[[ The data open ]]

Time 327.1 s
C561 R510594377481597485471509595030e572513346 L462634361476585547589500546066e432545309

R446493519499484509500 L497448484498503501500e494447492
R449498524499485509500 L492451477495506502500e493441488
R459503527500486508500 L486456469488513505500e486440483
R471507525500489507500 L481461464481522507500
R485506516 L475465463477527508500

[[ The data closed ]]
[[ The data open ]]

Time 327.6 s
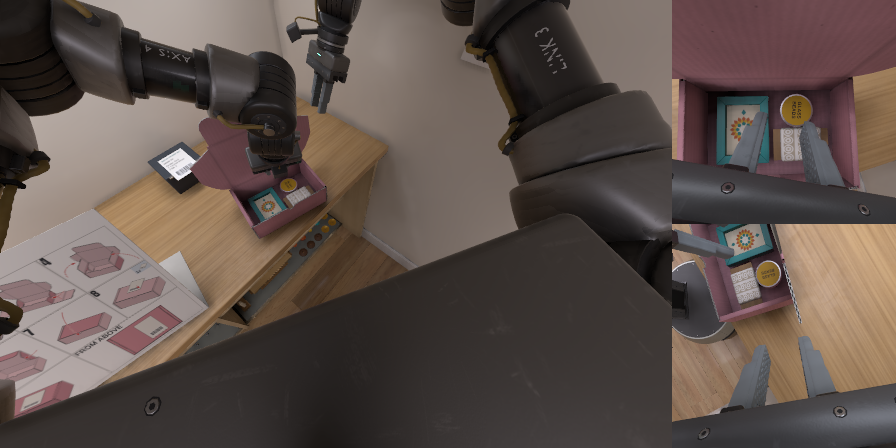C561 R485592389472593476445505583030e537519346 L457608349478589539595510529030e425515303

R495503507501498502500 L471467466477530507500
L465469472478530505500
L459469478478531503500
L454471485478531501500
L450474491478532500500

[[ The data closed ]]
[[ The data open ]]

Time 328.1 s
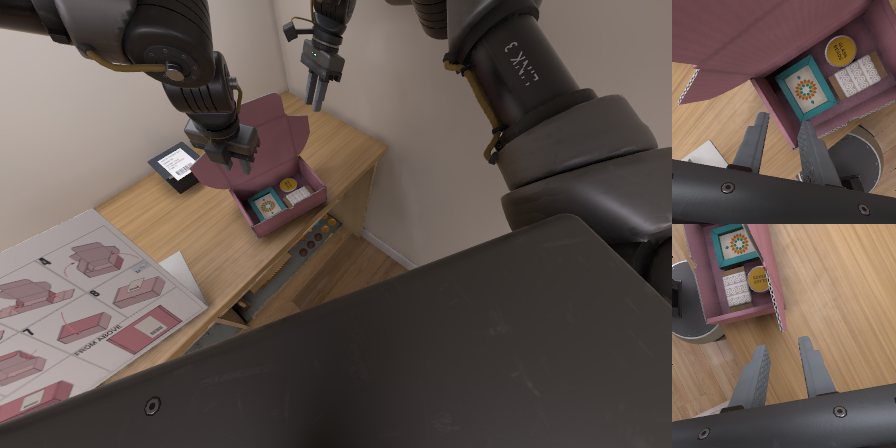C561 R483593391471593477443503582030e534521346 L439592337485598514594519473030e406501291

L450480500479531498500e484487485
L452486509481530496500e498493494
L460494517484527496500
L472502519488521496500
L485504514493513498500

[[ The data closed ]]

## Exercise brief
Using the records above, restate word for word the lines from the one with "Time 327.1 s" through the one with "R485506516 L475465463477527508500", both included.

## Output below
Time 327.1 s
C561 R510594377481597485471509595030e572513346 L462634361476585547589500546066e432545309

R446493519499484509500 L497448484498503501500e494447492
R449498524499485509500 L492451477495506502500e493441488
R459503527500486508500 L486456469488513505500e486440483
R471507525500489507500 L481461464481522507500
R485506516 L475465463477527508500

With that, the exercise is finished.